In this post I’m going to sketch out some stable methods of computing and storing the parameters of the so-called *look-at* rotation. Everything here is more complicated than standard methods, so for it to be of any interest one or more of the following would need to be desirable:

- Directly generate a quaternion, yaw-pitch-roll or swing-twist decomposition
- Filtering of the result (say temporal smoothing)
- Dealing with regions of instability
- Branch-free
*friendly*implementations

This list makes it a a pretty narrow thing to want to do and this is partially intended to show some ways to attack moving an ill conditioned problem to a backward stable one without using any *fancy* floating-point tricks and attempting to avoid a mess of random branching to work around. Backward stable can be roughly defined as “the solution is exact for a nearby input” but here since we have a multi-component input (a unit vector) and multi-component output(s) so it’s more: “in the very small neighboorhood of the output is an exact solution for a nearby input”.

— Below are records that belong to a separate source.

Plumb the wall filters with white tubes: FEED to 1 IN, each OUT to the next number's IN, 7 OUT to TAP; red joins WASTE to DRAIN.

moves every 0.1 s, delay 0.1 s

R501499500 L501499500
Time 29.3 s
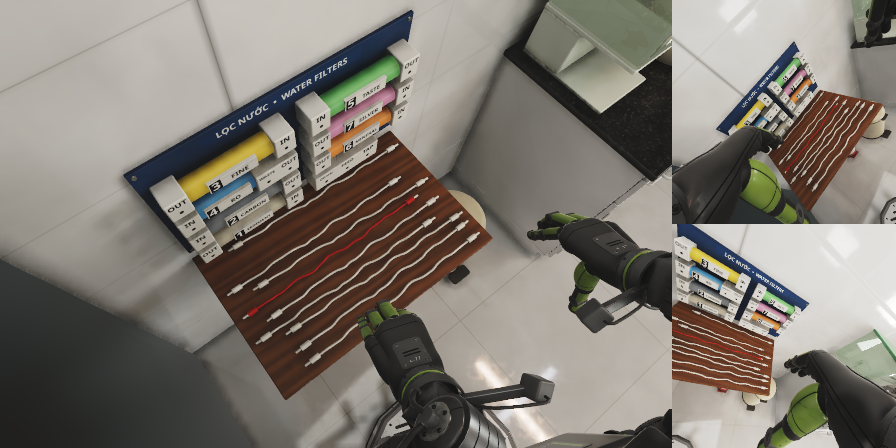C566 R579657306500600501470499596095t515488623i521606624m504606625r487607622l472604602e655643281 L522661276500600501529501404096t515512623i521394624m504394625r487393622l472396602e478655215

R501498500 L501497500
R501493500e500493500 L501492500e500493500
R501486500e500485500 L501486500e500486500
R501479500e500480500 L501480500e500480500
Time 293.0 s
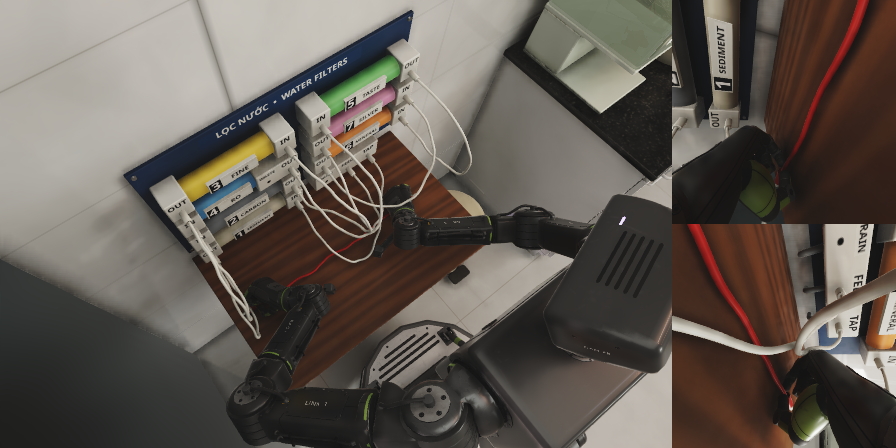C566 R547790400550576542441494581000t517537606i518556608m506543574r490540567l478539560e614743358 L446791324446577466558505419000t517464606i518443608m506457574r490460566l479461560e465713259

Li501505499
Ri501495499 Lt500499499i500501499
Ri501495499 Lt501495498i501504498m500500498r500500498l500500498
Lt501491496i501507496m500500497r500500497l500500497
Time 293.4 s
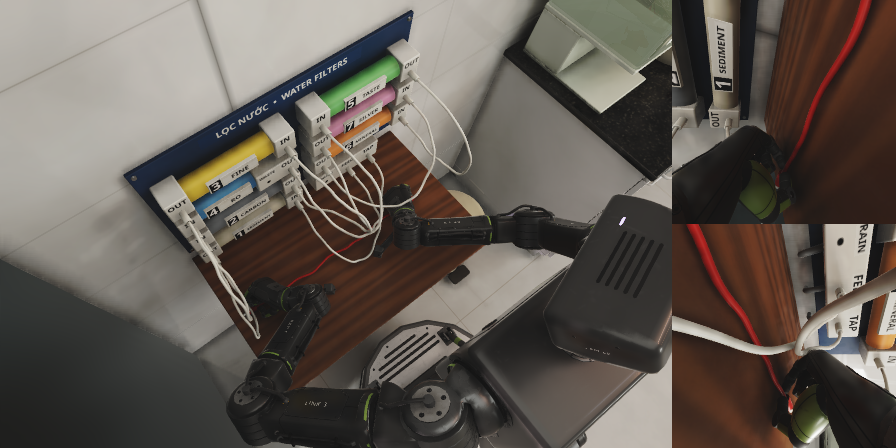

First let’s define the convention that will be used:

- A right-handed coordinate system with
- $\mathbf{x}$ is to the
*right* - $\mathbf{y}$ is
*forward*and - $\mathbf{z}$ is
*up*.

- $\mathbf{x}$ is to the

There are various standard constructions. We might start with a pair of positions for the “entity” in question. Call $\left(p_0\right)$ the entity’s position and $\left(p_1\right)$ a target position for it to face toward. Then the facing unit vector $\left(\mathbf{v}\right)$ is:

where $\| \cdot \|$ denotes normaling the contained expression. Or the unit or arbitrary magnitude vector might be directly provided. Most variants will also provide another unit vector parameter $\left(\mathbf{w}\right)$ which specifies the direction the entity considers to be *up*.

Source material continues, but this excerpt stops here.